7 But ask Behemoth, and he will teach you, the birds in the sky, and they will tell you;
8 or talk to earth, and it will teach you; the fish of the sea will recount it for you.
9 Among all these, who hasn't known that the LORD's hand did this?
10 In whose grasp is the life of every thing, the breath of every person?
11 Doesn't the ear test words and the palate taste food?
12 "In old age is wisdom; understanding in a long life."

God’s majesty

13 With him are wisdom and power; counsel and understanding are his.
14 If he tears down, it can't be rebuilt; if he ties a person up, he can't be set free.
15 If he restricts water, they have drought; if he lets it loose, it overturns the land.
16 With him are might and success; the deceiver and the deceived are his.
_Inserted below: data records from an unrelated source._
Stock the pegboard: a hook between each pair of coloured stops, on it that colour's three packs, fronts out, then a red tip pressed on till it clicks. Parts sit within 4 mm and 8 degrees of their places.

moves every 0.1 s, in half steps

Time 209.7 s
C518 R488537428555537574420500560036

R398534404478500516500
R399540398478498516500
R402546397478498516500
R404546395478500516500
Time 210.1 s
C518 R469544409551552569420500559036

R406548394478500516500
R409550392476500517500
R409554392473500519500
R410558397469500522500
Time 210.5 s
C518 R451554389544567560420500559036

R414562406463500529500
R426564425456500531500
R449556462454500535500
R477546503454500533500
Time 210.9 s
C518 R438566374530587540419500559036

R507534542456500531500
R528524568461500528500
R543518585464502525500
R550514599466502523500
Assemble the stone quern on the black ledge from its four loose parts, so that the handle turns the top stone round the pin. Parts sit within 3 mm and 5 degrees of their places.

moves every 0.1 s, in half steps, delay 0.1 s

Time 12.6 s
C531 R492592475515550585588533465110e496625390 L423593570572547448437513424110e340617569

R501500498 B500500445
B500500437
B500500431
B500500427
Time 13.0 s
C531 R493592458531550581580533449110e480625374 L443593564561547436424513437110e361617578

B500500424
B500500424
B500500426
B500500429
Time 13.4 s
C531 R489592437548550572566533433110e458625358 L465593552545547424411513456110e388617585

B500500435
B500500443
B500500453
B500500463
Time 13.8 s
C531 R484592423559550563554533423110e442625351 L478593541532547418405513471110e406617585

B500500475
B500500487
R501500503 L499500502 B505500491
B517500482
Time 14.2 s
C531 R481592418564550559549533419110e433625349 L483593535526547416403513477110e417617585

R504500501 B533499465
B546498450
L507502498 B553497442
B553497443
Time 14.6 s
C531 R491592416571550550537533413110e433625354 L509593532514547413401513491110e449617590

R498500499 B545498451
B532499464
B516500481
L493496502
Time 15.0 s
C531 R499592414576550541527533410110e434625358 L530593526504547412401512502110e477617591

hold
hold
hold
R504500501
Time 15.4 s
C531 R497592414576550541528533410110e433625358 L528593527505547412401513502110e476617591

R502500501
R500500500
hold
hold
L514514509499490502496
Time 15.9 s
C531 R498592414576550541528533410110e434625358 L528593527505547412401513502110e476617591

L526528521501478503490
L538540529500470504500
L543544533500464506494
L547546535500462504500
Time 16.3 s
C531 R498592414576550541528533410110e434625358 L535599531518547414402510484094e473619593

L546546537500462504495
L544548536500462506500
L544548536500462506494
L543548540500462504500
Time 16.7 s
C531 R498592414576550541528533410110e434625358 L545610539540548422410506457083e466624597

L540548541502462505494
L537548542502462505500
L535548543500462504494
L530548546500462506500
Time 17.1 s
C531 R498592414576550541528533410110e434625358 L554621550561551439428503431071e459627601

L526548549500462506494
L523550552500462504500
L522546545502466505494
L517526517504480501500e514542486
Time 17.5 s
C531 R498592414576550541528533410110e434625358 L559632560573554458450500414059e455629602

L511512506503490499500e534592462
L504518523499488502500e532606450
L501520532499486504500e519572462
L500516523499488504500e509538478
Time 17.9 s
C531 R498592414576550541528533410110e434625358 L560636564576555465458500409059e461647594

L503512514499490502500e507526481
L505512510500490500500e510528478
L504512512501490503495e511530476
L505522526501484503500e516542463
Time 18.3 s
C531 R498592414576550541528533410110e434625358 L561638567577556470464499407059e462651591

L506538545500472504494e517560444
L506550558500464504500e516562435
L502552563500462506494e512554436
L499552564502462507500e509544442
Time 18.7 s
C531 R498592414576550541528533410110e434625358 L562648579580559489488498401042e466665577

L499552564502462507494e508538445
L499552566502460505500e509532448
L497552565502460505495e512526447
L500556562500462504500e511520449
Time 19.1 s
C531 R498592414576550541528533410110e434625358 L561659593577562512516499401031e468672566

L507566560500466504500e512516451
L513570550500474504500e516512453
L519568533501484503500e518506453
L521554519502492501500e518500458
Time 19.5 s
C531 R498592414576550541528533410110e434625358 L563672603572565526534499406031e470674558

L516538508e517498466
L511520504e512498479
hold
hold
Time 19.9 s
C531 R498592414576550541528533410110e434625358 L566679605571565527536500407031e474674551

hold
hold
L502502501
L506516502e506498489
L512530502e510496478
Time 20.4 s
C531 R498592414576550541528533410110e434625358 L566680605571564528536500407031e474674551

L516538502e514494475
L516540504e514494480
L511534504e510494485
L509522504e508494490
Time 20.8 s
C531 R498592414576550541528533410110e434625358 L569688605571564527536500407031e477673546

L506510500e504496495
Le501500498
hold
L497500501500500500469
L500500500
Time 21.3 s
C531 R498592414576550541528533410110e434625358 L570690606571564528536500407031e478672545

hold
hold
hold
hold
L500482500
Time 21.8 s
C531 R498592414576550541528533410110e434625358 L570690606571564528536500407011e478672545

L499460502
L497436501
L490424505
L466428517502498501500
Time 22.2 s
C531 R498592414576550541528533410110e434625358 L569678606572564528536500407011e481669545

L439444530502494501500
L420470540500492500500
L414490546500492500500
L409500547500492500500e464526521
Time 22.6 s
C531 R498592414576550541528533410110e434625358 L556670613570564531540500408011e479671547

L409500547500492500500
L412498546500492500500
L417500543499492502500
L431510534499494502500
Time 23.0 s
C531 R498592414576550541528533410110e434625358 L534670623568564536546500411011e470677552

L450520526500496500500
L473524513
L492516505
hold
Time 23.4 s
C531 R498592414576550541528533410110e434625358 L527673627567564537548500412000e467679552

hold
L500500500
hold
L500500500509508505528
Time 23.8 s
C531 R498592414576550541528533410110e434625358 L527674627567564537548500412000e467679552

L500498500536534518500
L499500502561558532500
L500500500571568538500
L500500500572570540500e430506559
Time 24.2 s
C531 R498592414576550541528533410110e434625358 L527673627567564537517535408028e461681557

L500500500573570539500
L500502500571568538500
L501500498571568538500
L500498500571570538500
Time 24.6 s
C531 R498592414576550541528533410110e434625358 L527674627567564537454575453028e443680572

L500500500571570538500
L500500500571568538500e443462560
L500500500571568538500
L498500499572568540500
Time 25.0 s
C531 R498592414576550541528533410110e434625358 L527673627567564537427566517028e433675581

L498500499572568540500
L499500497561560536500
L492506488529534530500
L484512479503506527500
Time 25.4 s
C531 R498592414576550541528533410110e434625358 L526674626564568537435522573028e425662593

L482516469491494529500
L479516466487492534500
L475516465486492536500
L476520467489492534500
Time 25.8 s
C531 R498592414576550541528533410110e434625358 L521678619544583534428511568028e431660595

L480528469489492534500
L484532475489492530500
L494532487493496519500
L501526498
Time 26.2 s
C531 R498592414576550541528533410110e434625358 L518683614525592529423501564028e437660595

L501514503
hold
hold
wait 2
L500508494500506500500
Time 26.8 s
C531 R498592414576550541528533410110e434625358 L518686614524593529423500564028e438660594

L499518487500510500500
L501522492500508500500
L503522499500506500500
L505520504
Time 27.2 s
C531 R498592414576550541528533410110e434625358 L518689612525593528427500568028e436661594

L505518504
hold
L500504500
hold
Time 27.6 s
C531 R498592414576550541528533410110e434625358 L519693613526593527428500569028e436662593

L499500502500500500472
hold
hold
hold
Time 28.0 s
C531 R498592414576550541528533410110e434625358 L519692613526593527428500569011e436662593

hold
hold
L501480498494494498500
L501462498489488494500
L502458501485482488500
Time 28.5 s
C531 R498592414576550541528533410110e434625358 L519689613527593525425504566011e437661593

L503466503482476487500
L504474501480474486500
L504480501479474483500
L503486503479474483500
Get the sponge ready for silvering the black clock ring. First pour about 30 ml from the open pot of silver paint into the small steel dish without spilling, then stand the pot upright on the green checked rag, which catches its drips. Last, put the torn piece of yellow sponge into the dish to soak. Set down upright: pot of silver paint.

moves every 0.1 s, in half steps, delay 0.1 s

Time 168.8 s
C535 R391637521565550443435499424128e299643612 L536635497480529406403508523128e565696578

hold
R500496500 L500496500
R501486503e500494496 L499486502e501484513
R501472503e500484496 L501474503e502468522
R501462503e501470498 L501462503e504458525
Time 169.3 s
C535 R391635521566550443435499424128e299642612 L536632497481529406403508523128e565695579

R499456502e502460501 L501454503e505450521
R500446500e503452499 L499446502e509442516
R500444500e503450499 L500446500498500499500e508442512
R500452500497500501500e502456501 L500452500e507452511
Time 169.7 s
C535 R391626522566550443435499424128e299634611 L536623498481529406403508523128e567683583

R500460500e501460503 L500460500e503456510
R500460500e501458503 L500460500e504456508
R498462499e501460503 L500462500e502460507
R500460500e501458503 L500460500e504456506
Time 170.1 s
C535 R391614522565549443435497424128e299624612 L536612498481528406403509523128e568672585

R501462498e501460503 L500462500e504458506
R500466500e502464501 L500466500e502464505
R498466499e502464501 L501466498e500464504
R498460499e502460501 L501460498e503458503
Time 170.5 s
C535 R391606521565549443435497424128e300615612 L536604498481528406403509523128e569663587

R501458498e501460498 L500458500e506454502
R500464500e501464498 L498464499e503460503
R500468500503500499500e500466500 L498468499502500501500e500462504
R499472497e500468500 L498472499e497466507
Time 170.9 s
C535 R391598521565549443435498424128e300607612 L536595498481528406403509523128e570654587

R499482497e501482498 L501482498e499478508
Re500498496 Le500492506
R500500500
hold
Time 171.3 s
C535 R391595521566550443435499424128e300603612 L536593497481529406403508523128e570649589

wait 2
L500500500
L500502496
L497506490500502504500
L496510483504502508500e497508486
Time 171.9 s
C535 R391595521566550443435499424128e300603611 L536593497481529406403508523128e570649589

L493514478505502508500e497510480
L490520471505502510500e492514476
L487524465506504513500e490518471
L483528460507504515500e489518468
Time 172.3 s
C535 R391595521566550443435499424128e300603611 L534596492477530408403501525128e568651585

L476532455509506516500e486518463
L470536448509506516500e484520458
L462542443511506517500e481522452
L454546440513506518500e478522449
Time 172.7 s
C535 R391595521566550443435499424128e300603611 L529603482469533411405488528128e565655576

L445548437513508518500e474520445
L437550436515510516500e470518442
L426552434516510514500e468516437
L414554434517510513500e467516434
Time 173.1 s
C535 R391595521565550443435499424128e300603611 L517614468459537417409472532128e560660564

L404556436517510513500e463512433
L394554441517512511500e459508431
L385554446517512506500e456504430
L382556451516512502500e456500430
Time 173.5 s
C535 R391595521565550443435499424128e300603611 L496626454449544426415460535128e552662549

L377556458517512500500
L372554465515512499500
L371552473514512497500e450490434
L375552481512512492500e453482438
17 He leads advisors away barefoot; makes madmen of judges;
18 unties the belt of kings, binds a garment around their loins;
19 leads priests away barefoot; overthrows the well-established;
20 silences the talk of trusted people; takes away elders' discernment;
21 pours contempt on royalty; loosens the belt of the strong;
22 discloses deep secrets of darkness, makes utter darkness enter the light;
23 makes nations prominent and destroys them, expands nations and leads them astray;
24 takes away the power to think from earth's leaders, making them wander in untraveled wastelands.
25 They feel their way in the dark without light; he makes them stumble like drunks.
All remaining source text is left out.